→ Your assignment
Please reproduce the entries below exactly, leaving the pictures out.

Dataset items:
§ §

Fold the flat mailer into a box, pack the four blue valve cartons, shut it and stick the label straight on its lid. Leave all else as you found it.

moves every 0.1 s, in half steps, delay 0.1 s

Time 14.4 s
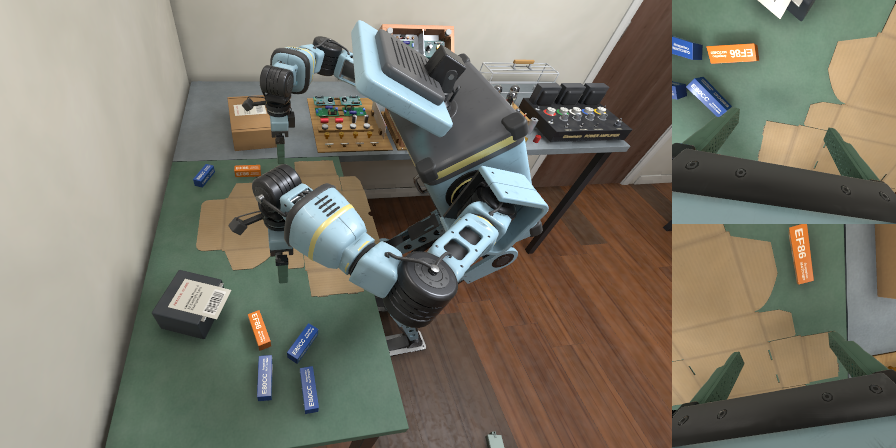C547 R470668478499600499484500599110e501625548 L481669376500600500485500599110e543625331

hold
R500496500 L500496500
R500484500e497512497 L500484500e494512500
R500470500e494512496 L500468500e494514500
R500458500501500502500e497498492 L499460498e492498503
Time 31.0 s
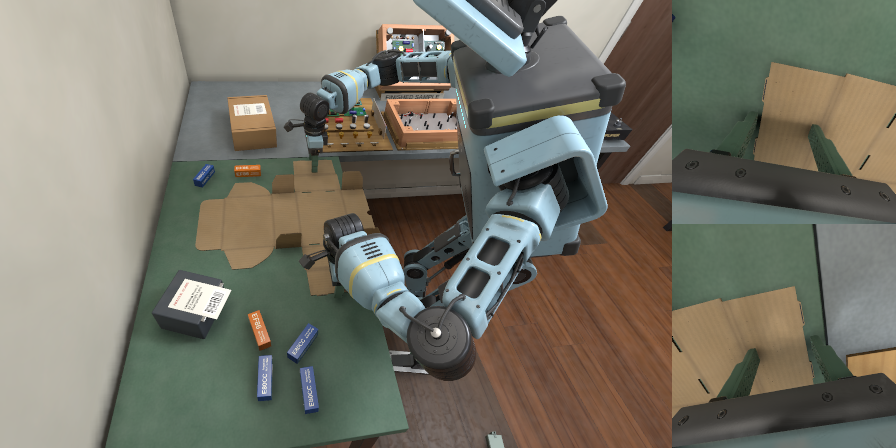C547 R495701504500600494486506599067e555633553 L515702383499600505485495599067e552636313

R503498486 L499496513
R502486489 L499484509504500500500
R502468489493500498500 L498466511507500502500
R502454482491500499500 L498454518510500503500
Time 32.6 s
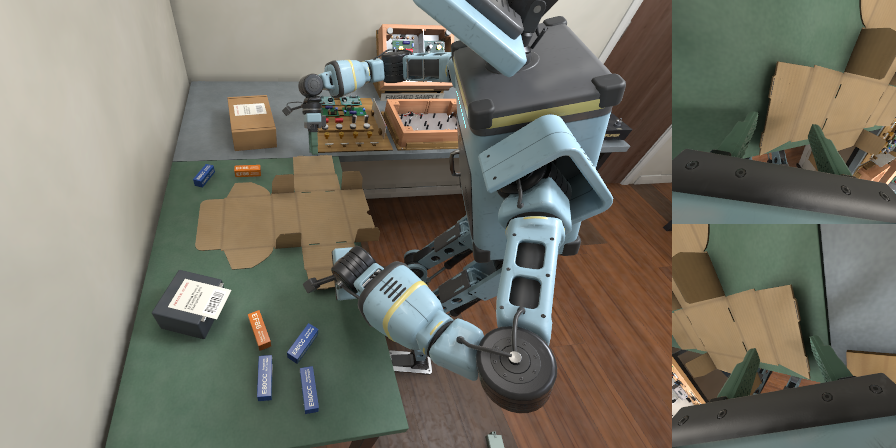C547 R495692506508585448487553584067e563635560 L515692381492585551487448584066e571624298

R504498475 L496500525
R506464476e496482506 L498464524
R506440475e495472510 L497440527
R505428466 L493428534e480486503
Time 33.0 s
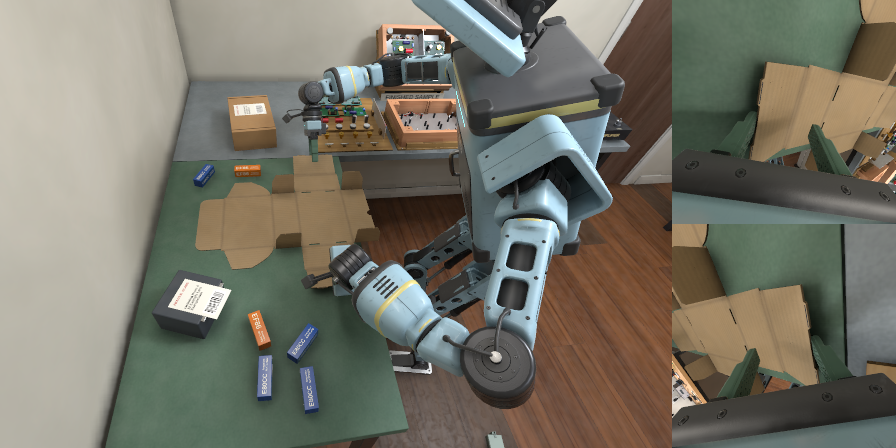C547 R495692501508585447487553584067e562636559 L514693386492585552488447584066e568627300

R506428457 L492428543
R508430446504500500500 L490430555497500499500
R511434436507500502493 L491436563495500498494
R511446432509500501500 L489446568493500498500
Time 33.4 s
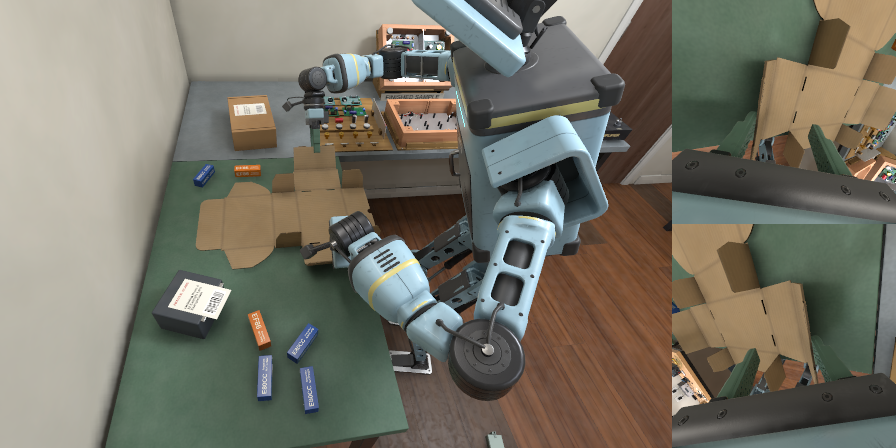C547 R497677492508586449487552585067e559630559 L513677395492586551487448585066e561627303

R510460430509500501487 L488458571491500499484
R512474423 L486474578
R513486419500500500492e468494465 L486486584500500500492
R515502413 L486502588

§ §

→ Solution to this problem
Fold the flat mailer into a box, pack the four blue valve cartons, shut it and stick the label straight on its lid. Leave all else as you found it.

moves every 0.1 s, in half steps, delay 0.1 s

Time 14.4 s
C547 R470668478499600499484500599110e501625548 L481669376500600500485500599110e543625331

hold
R500496500 L500496500
R500484500e497512497 L500484500e494512500
R500470500e494512496 L500468500e494514500
R500458500501500502500e497498492 L499460498e492498503
Time 31.0 s
C547 R495701504500600494486506599067e555633553 L515702383499600505485495599067e552636313

R503498486 L499496513
R502486489 L499484509504500500500
R502468489493500498500 L498466511507500502500
R502454482491500499500 L498454518510500503500
Time 32.6 s
C547 R495692506508585448487553584067e563635560 L515692381492585551487448584066e571624298

R504498475 L496500525
R506464476e496482506 L498464524
R506440475e495472510 L497440527
R505428466 L493428534e480486503
Time 33.0 s
C547 R495692501508585447487553584067e562636559 L514693386492585552488447584066e568627300

R506428457 L492428543
R508430446504500500500 L490430555497500499500
R511434436507500502493 L491436563495500498494
R511446432509500501500 L489446568493500498500
Time 33.4 s
C547 R497677492508586449487552585067e559630559 L513677395492586551487448585066e561627303

R510460430509500501487 L488458571491500499484
R512474423 L486474578
R513486419500500500492e468494465 L486486584500500500492
R515502413 L486502588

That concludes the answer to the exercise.